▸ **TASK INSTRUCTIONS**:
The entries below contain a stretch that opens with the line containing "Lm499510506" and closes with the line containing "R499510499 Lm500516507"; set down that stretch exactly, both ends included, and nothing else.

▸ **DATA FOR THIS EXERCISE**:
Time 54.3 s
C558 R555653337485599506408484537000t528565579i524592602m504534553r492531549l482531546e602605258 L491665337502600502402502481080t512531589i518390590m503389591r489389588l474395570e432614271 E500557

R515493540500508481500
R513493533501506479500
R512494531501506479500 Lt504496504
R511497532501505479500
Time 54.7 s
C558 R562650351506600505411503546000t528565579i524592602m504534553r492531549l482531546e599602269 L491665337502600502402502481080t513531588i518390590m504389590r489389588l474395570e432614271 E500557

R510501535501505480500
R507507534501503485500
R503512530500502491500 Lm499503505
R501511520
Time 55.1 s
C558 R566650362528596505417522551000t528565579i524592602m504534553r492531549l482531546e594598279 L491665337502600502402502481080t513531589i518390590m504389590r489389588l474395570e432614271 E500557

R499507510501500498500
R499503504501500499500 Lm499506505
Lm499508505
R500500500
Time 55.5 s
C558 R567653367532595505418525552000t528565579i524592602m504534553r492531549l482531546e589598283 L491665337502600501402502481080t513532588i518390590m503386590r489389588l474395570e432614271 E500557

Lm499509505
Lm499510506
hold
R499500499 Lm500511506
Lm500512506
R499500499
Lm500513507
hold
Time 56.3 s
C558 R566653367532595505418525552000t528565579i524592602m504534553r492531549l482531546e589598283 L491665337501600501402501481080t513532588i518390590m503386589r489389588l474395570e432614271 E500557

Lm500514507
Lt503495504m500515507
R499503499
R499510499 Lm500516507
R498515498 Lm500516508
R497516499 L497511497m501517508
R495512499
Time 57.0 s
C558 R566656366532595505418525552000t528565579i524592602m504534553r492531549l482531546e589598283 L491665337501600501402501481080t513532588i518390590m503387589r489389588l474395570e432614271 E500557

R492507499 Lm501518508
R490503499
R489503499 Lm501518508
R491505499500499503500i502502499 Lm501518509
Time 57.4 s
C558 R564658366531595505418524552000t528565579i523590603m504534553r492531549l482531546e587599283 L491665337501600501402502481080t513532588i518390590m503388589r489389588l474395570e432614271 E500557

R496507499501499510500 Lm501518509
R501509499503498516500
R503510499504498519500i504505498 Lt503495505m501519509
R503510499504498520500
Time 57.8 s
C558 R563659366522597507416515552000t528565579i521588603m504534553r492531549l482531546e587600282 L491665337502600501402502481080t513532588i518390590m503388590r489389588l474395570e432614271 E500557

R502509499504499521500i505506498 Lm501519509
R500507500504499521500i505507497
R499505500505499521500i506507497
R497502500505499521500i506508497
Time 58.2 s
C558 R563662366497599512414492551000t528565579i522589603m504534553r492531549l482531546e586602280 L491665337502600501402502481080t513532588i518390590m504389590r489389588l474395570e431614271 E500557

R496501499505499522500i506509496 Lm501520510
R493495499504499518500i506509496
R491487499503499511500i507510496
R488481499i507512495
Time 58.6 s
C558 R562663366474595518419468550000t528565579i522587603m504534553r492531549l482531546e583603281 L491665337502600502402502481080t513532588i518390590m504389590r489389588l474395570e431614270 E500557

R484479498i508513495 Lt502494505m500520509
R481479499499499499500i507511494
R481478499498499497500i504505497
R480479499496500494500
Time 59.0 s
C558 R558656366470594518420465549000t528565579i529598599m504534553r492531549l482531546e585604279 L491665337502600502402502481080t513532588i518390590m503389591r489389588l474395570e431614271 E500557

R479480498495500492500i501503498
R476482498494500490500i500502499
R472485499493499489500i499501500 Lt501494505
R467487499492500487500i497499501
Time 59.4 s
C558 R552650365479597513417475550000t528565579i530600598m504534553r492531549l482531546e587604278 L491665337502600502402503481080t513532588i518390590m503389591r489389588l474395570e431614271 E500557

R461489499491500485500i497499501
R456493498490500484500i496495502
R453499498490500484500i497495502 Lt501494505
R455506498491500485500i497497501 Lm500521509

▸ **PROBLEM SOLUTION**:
Lm499510506
hold
R499500499 Lm500511506
Lm500512506
R499500499
Lm500513507
hold
Time 56.3 s
C558 R566653367532595505418525552000t528565579i524592602m504534553r492531549l482531546e589598283 L491665337501600501402501481080t513532588i518390590m503386589r489389588l474395570e432614271 E500557

Lm500514507
Lt503495504m500515507
R499503499
R499510499 Lm500516507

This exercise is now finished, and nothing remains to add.